Retroversione degli utili ed elemento soggettivo in capo al contraffattore in caso di violazione di una privativa industriale

Retroversione degli utili ed elemento soggettivo in capo al contraffattore in caso di violazione di una privativa industriale
Con ordinanza n. 21832/2021 del 19 maggio 2021, la Prima Sezione della Corte di Cassazione ha confermato che, in materia di risarcimento del danno cagionato da una violazione di una privativa industriale, l’operatività dell’istituto della retroversione degli utili, disciplinata dal terzo comma dell’art. 125 c.p.i. prescinde sia dalla ricorrenza, nel caso concreto, di un danno risarcibile, sia dalla sussistenza della colpa del contraffattore, essendo sufficiente la  sussistenza, in linea oggettiva, della contraffazione.
Il caso in esame

La vicenda trae origine da una domanda riconvenzionale di accertamento della contraffazione di un brevetto, con conseguente condanna al risarcimento del danno e in ogni caso retroversione degli utili ai sensi dell’art. 125, comma 3, c.p.i., unitamente a una domanda di inibitoria, di ritiro dal commercio del prodotto contraffatto e di pubblicazione della sentenza di condanna.

I primi due gradi di giudizio hanno accolto le domande svolte in via riconvenzionale, salvo divergere in punto pubblicazione del dispositivo della sentenza.

Ciò nonostante, la Suprema Corte è stata chiamata a chiarire quale sia l’effettiva incidenza dei requisiti della colpa, del nesso eziologico e del danno ai fini della condanna alla retroversione degli utili conseguiti dall’autore in caso di violazione di una privativa industriale.

La normativa di riferimento

L’art. 125 comma 1, c.p.i. richiama in linea generale la disciplina civilistica del risarcimento del danno aquiliano, ossia gli artt. 1223 (Risarcimento del danni), 1226 (Valutazione equitativa del danno) e 1227 (Concorso del fatto colposo del creditore) c.c..

Il comma 3 della previsione in esame prevede altresì che il titolare del diritto leso possa “in ogni caso” chiedere la restituzione degli utili realizzati dall’autore della violazione, in alternativa al risarcimento del lucro cessante o nella misura eccedente il lucro cessante.

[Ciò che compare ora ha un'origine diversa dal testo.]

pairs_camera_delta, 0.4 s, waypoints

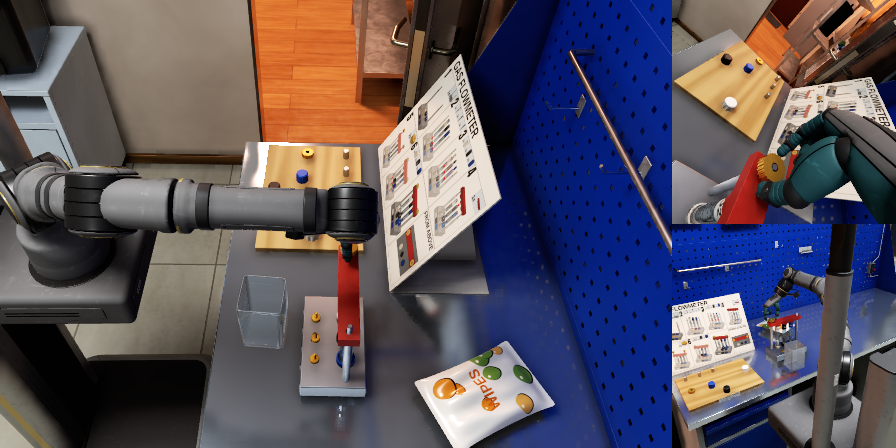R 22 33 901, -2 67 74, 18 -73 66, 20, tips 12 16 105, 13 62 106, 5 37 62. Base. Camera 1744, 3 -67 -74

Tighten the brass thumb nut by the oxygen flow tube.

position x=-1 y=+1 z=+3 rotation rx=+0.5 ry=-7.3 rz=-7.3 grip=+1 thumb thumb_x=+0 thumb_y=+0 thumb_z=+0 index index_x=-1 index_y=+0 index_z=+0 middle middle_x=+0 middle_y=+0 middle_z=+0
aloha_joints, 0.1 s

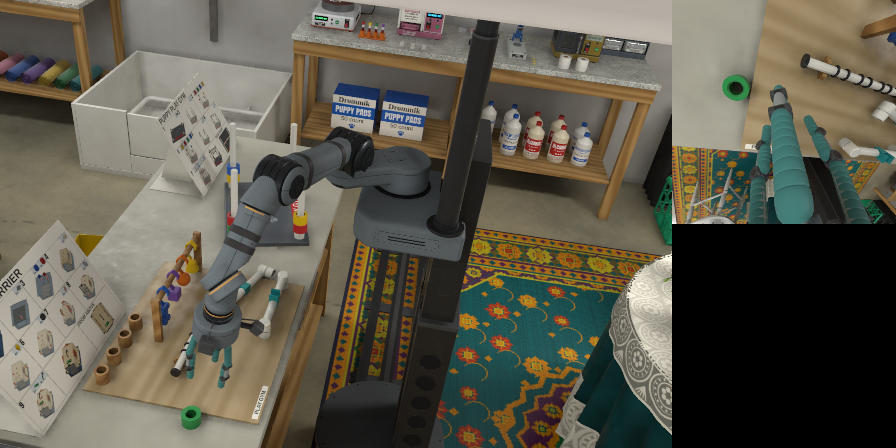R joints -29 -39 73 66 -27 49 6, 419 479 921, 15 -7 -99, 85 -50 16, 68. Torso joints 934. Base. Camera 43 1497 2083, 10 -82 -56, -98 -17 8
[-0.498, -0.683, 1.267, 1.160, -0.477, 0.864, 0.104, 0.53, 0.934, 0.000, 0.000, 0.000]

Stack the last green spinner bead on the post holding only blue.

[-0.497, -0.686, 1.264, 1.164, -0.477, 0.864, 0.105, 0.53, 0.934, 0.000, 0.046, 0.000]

Nonostante l’evidente impossibilità di ricondurre siffatta retroversione nell’alveo del risarcimento classico, è stato escluso che tale istituto possa configurare un’ipotesi di danni puntivi, dovendo piuttosto essere considerato quale misura rimediale sui generis, di natura mista, compensatoria e dissuasiva, fondata su di un particolare arricchimento ingiustificato (cfr. Cassaz. N. 5666 del 2.3.2021).

L’interpretazione della Corte

La Corte, enunciando il seguente principio di diritto, ha chiarito che, in deroga ai presupposti ordinari del risarcimento di matrice civilistica, la condanna alla retroversione degli utili disciplinata dall’art. 125, comma 3 c.p.i. prescinde dalla prova di un pregiudizio, sotto forma di lucro cessante, in capo al titolare della privativa violata che ha proposto la relativa domanda, attesa la natura più elastica e flessibile del sistema rimediale delle violazioni del diritto d’autore di cui alla novella del 2006.

È stato altresì confermato l’orientamento delle corti di merito secondo cui il concetto di violazione dei diritti di proprietà industriale prescinde dall’elemento soggettivo, atteso che il soggetto contraffattore, quand’anche abbia agito in mancanza di dolo o colpa, è comunque tenuto a restituire al titolare gli utili che ha realizzato nella propria attività di violazione. Di conseguenza, la Corte ha enunciato il principio di diritto secondo cui il titolare di un diritto di privativa, di cui assume la violazione, può domandare la restituzione degli utili ex art. 125 c.p.i. senza che sia necessario allegale specificamente e dimostrare che l’autore della violazione abbia agito con colpa o con dolo.